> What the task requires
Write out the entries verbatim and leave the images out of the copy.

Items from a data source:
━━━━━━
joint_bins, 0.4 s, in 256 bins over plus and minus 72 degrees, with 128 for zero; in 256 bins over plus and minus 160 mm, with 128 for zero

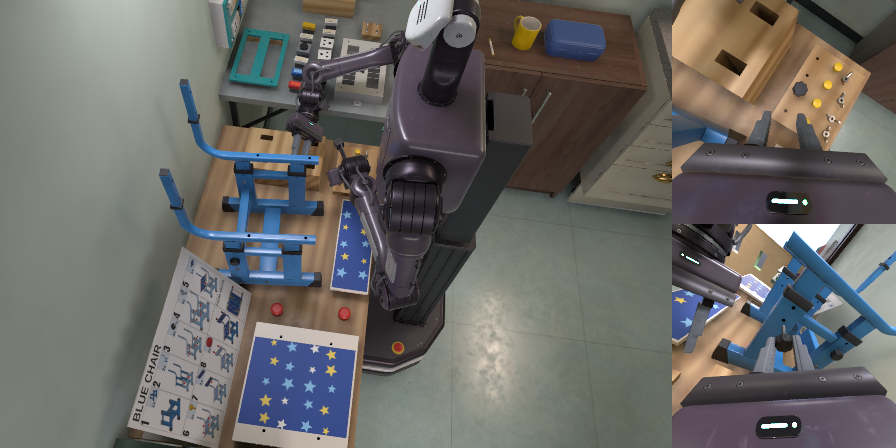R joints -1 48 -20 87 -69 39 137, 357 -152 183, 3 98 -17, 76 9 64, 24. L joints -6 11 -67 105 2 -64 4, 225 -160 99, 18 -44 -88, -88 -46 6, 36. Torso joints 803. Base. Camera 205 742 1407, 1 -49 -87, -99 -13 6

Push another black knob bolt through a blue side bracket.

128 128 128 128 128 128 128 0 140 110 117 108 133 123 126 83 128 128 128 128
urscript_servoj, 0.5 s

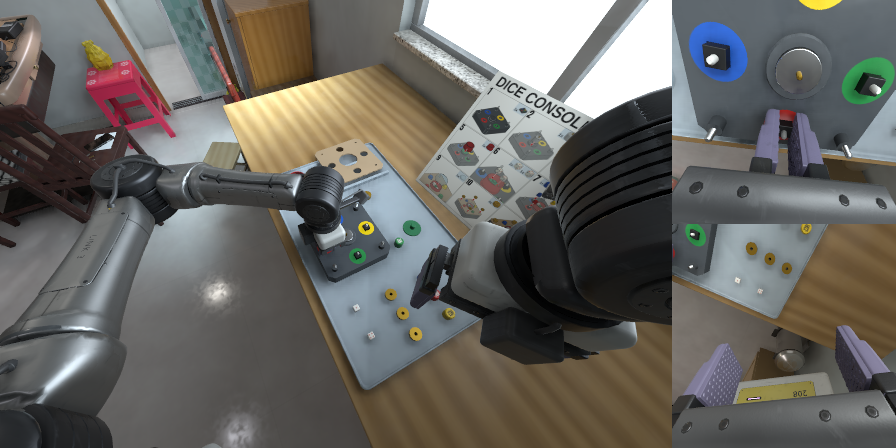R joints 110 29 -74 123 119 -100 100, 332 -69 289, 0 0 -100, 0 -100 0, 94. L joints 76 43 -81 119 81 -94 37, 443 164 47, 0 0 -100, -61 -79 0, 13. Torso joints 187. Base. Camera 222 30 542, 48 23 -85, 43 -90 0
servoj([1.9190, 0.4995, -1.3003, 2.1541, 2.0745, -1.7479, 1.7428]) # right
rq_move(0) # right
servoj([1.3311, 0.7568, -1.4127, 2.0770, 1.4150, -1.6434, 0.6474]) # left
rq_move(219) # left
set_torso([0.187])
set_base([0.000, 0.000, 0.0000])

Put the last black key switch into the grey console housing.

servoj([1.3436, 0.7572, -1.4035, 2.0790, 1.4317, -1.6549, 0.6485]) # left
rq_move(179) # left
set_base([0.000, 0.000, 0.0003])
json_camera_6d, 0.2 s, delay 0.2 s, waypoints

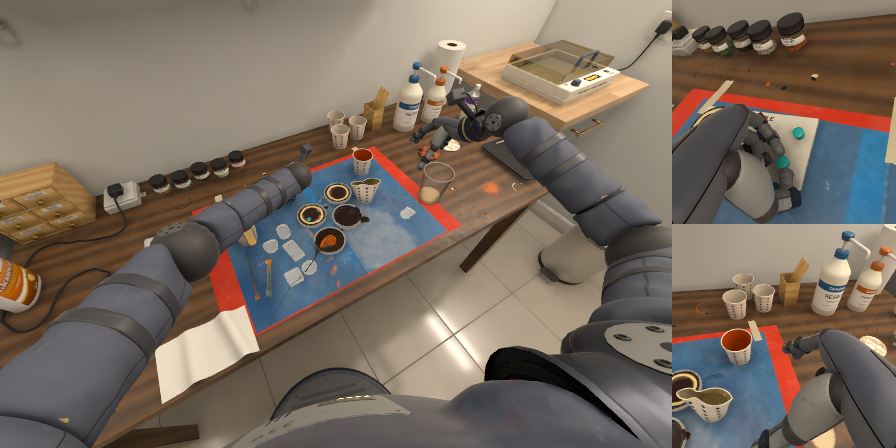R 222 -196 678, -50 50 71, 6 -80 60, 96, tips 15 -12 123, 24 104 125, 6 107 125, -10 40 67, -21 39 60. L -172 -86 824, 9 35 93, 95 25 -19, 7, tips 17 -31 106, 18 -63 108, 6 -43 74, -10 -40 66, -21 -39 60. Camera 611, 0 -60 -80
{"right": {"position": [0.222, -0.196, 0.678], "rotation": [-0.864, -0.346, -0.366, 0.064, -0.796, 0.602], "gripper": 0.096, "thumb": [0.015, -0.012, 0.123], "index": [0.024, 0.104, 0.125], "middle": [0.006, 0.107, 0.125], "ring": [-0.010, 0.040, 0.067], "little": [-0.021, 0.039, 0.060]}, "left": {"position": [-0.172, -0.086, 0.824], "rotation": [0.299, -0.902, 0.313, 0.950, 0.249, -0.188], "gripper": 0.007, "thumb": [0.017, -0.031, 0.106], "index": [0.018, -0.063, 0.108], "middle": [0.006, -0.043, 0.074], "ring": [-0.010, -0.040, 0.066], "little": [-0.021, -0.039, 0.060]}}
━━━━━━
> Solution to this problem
joint_bins, 0.4 s, in 256 bins over plus and minus 72 degrees, with 128 for zero; in 256 bins over plus and minus 160 mm, with 128 for zero

R joints -1 48 -20 87 -69 39 137, 357 -152 183, 3 98 -17, 76 9 64, 24. L joints -6 11 -67 105 2 -64 4, 225 -160 99, 18 -44 -88, -88 -46 6, 36. Torso joints 803. Base. Camera 205 742 1407, 1 -49 -87, -99 -13 6

Push another black knob bolt through a blue side bracket.

128 128 128 128 128 128 128 0 140 110 117 108 133 123 126 83 128 128 128 128
urscript_servoj, 0.5 s

R joints 110 29 -74 123 119 -100 100, 332 -69 289, 0 0 -100, 0 -100 0, 94. L joints 76 43 -81 119 81 -94 37, 443 164 47, 0 0 -100, -61 -79 0, 13. Torso joints 187. Base. Camera 222 30 542, 48 23 -85, 43 -90 0
servoj([1.9190, 0.4995, -1.3003, 2.1541, 2.0745, -1.7479, 1.7428]) # right
rq_move(0) # right
servoj([1.3311, 0.7568, -1.4127, 2.0770, 1.4150, -1.6434, 0.6474]) # left
rq_move(219) # left
set_torso([0.187])
set_base([0.000, 0.000, 0.0000])

Put the last black key switch into the grey console housing.

servoj([1.3436, 0.7572, -1.4035, 2.0790, 1.4317, -1.6549, 0.6485]) # left
rq_move(179) # left
set_base([0.000, 0.000, 0.0003])
json_camera_6d, 0.2 s, delay 0.2 s, waypoints

R 222 -196 678, -50 50 71, 6 -80 60, 96, tips 15 -12 123, 24 104 125, 6 107 125, -10 40 67, -21 39 60. L -172 -86 824, 9 35 93, 95 25 -19, 7, tips 17 -31 106, 18 -63 108, 6 -43 74, -10 -40 66, -21 -39 60. Camera 611, 0 -60 -80
{"right": {"position": [0.222, -0.196, 0.678], "rotation": [-0.864, -0.346, -0.366, 0.064, -0.796, 0.602], "gripper": 0.096, "thumb": [0.015, -0.012, 0.123], "index": [0.024, 0.104, 0.125], "middle": [0.006, 0.107, 0.125], "ring": [-0.010, 0.040, 0.067], "little": [-0.021, 0.039, 0.060]}, "left": {"position": [-0.172, -0.086, 0.824], "rotation": [0.299, -0.902, 0.313, 0.950, 0.249, -0.188], "gripper": 0.007, "thumb": [0.017, -0.031, 0.106], "index": [0.018, -0.063, 0.108], "middle": [0.006, -0.043, 0.074], "ring": [-0.010, -0.040, 0.066], "little": [-0.021, -0.039, 0.060]}}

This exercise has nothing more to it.